References: Buriff 1973; Chiang 1973; Dominick 1972; Edmunds et al. 1976; Evans 1975; Gillies & Snow 1967; Golding 1941, 1946; Goodenough & Snow 1973; Harris et al. 1971; Harris & McCafferty 1977; Heathcote 1957; Johnson 1950; Lambert & Franklin 1967; Mason & Sublette 1971; Maxwell 1965; Moreland 1955; Murphy 1962 (pp.226-227), 1985; Prokopy 1968; Still 1960; Taylor 1962b; Williams 1973.
1.10.12 Snap Traps
Two kinds of traps designed for quantitative sampling may be termed "snap traps." One of them (see Menzies & Hagley 1977) consists of a pair of wooden or plastic discs, slotted to the center so as to fit on a tree branch and connected to each other by a pair of rods. A cloth cylinder is affixed at one end to one of the discs and at the other end to a ring sliding on the rods. After the cloth cylinder has been pulled to one end and has been secured in place, the ring is held by a pair of latches. When insects have settled on the branch, its leaves, or flowers, the latches are released by pulling on a string from a distance, and the trap is snapped shut by a pair of springs on the rods, capturing any insects present. One of the canopy traps (see Turnbull & Nichols 1966) operates in a similar fashion. When a remotely controlled latch is pulled, a spring-loaded canopy is snapped over an area of soil, and insects within the canopy are collected by suction or a vacuum device. This trap was designed for use in grasslands.

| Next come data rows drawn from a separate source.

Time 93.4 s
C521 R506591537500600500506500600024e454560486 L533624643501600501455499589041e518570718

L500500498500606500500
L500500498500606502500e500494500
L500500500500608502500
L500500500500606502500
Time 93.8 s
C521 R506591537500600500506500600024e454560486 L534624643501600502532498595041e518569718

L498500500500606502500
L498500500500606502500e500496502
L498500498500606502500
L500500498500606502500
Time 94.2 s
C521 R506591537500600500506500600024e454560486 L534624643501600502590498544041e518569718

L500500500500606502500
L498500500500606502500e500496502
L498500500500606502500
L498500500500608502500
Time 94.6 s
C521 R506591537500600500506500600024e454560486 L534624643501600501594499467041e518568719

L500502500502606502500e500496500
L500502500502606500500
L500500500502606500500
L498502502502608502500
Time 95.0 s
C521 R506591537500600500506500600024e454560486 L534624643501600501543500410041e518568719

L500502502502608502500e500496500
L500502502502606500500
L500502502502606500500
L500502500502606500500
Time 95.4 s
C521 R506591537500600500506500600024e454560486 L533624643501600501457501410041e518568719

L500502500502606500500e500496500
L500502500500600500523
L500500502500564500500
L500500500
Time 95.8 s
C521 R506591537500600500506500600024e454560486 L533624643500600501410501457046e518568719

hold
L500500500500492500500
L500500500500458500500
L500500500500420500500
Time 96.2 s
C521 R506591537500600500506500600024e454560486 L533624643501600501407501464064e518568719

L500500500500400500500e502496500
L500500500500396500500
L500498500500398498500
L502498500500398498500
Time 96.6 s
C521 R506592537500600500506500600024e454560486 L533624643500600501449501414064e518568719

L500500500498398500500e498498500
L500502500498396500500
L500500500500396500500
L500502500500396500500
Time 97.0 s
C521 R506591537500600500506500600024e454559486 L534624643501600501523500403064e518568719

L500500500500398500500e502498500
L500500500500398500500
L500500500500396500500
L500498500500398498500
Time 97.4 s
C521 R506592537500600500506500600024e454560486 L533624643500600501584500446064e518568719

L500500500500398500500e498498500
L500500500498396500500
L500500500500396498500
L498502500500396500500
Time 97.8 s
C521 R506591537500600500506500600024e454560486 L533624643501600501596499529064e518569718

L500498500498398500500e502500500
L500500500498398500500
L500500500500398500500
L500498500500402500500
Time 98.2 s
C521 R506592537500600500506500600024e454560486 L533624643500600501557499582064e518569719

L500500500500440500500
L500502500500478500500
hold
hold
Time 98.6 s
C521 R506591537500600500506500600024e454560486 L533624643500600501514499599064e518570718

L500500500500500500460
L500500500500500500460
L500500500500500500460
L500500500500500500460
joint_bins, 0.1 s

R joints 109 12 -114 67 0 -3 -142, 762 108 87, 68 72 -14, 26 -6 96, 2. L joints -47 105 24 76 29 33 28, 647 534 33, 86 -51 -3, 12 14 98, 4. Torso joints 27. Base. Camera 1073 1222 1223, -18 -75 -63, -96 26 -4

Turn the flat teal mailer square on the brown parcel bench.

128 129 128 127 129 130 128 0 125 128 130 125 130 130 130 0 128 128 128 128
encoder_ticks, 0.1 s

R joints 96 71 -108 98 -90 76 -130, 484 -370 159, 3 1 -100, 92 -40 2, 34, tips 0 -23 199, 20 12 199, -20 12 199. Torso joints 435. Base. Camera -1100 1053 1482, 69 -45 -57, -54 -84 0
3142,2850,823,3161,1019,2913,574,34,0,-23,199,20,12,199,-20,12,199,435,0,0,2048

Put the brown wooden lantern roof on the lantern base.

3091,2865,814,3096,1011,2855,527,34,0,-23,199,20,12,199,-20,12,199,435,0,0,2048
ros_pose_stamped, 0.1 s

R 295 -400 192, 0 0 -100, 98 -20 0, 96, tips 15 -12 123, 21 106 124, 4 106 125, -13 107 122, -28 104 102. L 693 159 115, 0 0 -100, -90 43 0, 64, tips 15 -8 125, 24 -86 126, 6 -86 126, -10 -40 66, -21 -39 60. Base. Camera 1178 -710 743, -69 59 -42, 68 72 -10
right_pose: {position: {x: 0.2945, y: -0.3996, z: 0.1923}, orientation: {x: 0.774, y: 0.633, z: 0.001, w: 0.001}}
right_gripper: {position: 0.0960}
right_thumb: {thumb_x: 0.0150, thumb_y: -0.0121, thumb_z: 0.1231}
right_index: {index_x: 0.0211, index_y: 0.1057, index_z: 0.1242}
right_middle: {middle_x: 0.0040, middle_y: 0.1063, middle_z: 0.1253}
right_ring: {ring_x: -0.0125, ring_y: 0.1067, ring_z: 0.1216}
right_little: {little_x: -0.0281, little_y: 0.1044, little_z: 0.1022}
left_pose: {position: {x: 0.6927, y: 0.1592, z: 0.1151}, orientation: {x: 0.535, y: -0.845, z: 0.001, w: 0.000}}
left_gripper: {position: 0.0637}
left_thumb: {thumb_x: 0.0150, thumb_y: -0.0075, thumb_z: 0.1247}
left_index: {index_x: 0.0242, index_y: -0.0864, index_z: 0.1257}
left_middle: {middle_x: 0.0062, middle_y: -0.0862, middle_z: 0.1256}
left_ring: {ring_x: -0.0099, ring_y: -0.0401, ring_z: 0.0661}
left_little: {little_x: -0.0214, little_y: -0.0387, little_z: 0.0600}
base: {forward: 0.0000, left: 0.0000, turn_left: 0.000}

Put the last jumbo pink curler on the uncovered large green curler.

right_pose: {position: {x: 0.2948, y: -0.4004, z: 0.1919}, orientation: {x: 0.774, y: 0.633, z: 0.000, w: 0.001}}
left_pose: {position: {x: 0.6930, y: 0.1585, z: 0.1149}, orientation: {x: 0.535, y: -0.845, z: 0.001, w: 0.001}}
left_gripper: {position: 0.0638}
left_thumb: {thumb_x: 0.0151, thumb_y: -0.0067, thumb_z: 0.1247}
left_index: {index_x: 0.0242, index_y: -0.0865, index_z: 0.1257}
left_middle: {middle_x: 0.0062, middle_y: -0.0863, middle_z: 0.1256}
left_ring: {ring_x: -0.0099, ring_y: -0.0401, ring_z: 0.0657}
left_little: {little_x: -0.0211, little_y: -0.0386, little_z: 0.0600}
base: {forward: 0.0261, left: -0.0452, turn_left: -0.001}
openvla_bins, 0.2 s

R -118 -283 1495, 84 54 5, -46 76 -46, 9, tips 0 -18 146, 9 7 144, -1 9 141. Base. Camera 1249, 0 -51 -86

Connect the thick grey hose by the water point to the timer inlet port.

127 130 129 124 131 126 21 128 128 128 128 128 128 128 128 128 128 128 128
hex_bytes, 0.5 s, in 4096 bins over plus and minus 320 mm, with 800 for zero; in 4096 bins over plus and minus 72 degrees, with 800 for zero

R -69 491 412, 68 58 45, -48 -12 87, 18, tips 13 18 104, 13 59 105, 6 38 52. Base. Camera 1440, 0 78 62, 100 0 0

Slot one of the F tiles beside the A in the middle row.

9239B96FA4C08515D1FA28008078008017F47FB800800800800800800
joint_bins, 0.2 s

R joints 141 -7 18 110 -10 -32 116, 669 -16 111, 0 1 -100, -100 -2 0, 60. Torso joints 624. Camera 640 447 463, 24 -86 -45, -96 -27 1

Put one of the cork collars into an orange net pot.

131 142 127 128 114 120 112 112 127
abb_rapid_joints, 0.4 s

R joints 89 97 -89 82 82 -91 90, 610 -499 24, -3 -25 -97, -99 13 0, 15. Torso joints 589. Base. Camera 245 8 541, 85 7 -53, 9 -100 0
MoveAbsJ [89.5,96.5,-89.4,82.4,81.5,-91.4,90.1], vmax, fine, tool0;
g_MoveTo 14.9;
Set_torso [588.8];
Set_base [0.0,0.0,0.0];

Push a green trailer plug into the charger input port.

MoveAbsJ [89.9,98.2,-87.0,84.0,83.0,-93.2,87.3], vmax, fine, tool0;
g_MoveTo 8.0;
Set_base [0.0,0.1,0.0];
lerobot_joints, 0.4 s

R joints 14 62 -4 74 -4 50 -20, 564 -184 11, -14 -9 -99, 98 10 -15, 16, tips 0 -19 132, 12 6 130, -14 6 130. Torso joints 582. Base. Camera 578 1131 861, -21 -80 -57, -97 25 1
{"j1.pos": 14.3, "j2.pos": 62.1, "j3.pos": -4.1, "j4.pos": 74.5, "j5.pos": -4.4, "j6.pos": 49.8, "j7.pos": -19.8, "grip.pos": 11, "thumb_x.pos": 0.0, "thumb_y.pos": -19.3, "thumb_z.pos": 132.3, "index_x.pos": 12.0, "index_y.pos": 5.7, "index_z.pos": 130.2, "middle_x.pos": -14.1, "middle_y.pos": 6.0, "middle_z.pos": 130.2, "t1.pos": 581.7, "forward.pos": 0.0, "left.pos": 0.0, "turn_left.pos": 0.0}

1.10.13 Artificial Refuges
Many insects, especially beetles, are successfully found under stones, planks, or rotten logs. Providing such refuges, as pieces of wood, card board, or even complex traps, is also a form of trapping. Lepidoptera larvae, for example, will congregate under burlap tied in a band around the trunks of trees. This technique has even been used to help control some pest species such as the gypsy moth.
References: Campion 1972; Shubeck 1976.
1.10.14 Electrical Grid Traps
In recent years, electrocuting pest insects has been used extensively in control work. The insects are attracted to a device by a pheromone or other lure placed in a chamber protected by a strongly charged electrical grid. The method deserves study for other purposes, such as surveying the arthropod fauna of an area.
References: Goodenough & Snow 1973; Hartstack et al. 1968; Mitchell et al. 1972, 1973, 1974; Rogers & Smith 1977; Stanley et al. 1977.